Wednesday, November 25, 2009

Nation & World

Why the United States and Russia Want a New Strategic Nuclear Weapons Treaty

The soon-to-expire, Cold War-era START 1 treaty set the basis for cuts in nuclear arsenals

Posted March 26, 2009

The first-ever meeting next week between President Obama and Russian President Dmitry Medvedev will likely "give a big boost" to bilateral efforts to develop a successor agreement to the landmark START I nuclear arms control accord, which expires this December, a senior U.S. official tells U.S. News. "We have quite a tight timeline," says the official.

The two presidents are expected to discuss the structure of further, more detailed discussions to draw up the new accord. The effort is considered critical because START I through its verification provisions underpin later, deeper cuts in nuclear arsenals that were agreed to by both sides.

The administration official says that the leaders would likely issue a joint statement on post-START principles, as well as broader principles for advancing the U.S.-Russian relationship. The meeting—in London on April 1 on the sidelines of the Group of 20 economic summit—is not expected to produce "deliverables" in terms of finished accords; that is likely to be left for the two leaders' first full bilateral summit sometime in the future.

The London meeting is expected to last something more than an hour, but it is viewed with importance by the Obama administration. "There's a lot we can get done together," the official says, noting Russia's role in diplomatic efforts and/or practical logistics on such issues as supplying allied forces in Afghanistan and dealing with the nuclear programs of Iran and North Korea.

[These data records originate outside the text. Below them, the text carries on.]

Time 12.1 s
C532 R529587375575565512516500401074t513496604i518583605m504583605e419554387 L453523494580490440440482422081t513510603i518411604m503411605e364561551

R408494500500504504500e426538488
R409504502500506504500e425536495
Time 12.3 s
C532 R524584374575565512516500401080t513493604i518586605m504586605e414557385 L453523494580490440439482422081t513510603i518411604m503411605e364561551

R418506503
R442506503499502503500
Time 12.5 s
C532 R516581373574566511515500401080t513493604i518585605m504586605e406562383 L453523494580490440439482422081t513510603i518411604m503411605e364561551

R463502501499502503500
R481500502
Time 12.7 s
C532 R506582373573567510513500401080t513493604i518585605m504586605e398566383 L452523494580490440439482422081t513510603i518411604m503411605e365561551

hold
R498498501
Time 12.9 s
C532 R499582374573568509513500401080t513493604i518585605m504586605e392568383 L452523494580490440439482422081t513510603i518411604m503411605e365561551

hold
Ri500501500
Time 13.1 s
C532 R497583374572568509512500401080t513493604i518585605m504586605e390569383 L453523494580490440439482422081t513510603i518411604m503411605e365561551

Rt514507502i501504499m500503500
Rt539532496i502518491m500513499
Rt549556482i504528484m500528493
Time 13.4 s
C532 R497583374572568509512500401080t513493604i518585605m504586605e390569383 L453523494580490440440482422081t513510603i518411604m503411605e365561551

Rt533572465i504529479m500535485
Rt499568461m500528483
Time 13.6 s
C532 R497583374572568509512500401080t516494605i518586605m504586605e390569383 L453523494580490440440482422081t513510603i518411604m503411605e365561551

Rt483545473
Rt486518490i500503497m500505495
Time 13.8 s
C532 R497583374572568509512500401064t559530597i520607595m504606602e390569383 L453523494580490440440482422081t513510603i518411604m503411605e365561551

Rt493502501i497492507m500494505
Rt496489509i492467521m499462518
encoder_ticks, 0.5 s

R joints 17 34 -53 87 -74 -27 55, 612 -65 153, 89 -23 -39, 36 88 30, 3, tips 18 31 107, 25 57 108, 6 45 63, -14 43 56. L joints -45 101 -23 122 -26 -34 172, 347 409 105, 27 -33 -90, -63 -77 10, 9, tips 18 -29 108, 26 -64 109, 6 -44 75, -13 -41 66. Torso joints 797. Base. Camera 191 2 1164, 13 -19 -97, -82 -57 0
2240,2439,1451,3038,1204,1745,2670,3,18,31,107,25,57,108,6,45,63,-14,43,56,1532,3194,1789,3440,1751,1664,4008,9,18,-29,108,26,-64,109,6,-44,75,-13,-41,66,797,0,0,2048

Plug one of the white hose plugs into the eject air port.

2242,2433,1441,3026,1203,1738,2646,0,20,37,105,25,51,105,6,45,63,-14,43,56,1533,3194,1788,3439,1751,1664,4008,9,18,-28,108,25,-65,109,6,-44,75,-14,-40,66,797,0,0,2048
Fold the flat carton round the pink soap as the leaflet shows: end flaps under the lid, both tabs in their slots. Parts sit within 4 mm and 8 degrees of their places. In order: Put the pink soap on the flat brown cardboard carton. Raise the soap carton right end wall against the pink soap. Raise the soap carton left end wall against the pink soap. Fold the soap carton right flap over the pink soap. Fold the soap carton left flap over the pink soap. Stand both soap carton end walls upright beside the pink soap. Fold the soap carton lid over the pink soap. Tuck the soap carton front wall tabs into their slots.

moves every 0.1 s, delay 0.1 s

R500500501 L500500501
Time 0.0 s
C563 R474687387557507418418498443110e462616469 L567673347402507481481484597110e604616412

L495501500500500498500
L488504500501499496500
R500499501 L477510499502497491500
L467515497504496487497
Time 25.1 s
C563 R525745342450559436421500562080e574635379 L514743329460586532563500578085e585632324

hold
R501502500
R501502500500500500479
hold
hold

Encouraging a full revival of NATO-Russian relations also will come up in the discussion.

More broadly, the official says that the Obama-Medvedev conversation would try to set the stage for correcting a problem from the recent past: Presidential-level meetings have been generally good, but they often did not lead to the intended improvement in relations. "What we haven't had is good kind of follow-through," the official says.